The US certainly does not want Europe to get a phone number if the voice at
the end of the line answers no. If Washington sees even the beginnings of a
united foreign policy in Europe which might be defiant, it will do all it can to
undermine it either directly, as Rumsfeld did, or via allies of Washington such
as Tony Blair or Jose Maria Aznar. One day it is the eternal Anglo-French-German
triangle which is manipulated, with France being teased when Britain and Ger
many seem to be getting together or, more often, Britain being wooed when France
and Germany agree. On occasion, the next ring of nations - Italy, Spain and
Portugal - are drawn into the game.
The divisions that matter are those of size and power. Not "old" and "new"
but "strong" Europe and "weak" Europe. "Relevance" is not measured by how
friendly a country is to the US but how independent it is of the US.

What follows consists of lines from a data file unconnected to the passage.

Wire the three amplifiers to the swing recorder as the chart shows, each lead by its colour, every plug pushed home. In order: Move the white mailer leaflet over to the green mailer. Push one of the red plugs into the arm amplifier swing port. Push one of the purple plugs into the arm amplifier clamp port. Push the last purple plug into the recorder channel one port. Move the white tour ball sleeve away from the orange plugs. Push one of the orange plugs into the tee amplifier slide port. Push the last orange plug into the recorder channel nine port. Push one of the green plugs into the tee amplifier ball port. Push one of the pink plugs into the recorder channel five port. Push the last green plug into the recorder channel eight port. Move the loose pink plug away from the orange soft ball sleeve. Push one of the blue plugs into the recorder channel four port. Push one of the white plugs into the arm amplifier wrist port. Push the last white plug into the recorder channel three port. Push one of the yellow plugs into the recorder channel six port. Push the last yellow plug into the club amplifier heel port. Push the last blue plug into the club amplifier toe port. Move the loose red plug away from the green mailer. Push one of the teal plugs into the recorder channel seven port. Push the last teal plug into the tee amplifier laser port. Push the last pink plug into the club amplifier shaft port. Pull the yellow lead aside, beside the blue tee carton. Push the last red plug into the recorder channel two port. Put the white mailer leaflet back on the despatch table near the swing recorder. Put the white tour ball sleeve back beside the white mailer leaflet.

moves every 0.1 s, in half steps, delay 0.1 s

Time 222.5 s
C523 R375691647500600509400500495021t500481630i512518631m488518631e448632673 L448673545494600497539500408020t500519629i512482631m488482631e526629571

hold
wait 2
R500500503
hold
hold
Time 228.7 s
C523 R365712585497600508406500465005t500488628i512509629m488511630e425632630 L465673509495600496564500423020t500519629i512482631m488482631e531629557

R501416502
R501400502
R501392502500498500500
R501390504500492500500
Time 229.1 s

Independence need not mean hostility, merely forging a different line when
necessary, and then holding to it by resisting the pressure which is bound to
follow if it affects what the US defines as one of its vital interests.
The crisis over Iraq shows how the US will attempt to manipulate the latest
adherents to the EU, the countries of central and south-eastern Europe. Nations that were once the vassals of the Soviet Union are now in
danger of becoming vassals of the US. In addition to the three former
members of the Warsaw pact which signed the "gang of eight" letter, on Wednesday
a new group, a "gang of 10" - consisting of the three Baltic states, plus Albania, Bulgaria, Romania, Slovakia, Slovenia, Croatia and
Macedonia - issued a strong statement of support for the US over Iraq.
In 1989 there were those who thought these newly liberated countries would be
bastions of new thinking. But the west was an attractive-looking club and they
were anxious to join the winning side in the cold war. While the EU insisted on
a slow and complex process of economically painful adjustment, joining Nato was
relatively easy and the US used a mix of fear, flattery and economic incentives
to get them to sign up.
After 1989 the public perception was that eastern Europe had always had a
fierce desire for independence, but Ernest Gellner, the
great scholar of European nationalism, was right when he wrote in 1992:
"Communism was not destroyed by society or honesty. It was destroyed by
consumerism and western militarism plus an outburst of decency and naivety in
the Kremlin."
After all, eastern Europe's elites had spent 40 years accommodating
themselves to superior power. Neither the reform movement in Czechoslovakia in
1968 nor Solidarity in Poland in 1981 challenged their countries' links with
Moscow. It was only when Mikhail Gorbachev told them in
1987 that they need not follow the Soviet lead that they began to break
loose. It was therefore inevitable that after the USSR collapsed these countries
would sense the new reality that Europe belongs to the US. The fact that
ex-communist leaders such as Aleksander Kwasniewski, Gyula Horn and Ion Iliescu
led the way is not a paradox so much as proof that the survival instinct usually
trumps vision or principle.
The anti-Vietnam war movement which taught a generation of Europeans about
the arrogance of US power passed eastern Europe by. Isolated inside the Soviet
empire, and suspicious of Moscow's propaganda line even on the occasions when it
was right, they did not notice that the US was also an imperial nation.
The imminent threat of war in Iraq has raised the issue
of independence from the US to the top of the agenda. During the cold war
it was a question which dared not speak its name. Now it is in the open and
whether they are old or new, big or small, European nations must face this
old/new question in the coming days.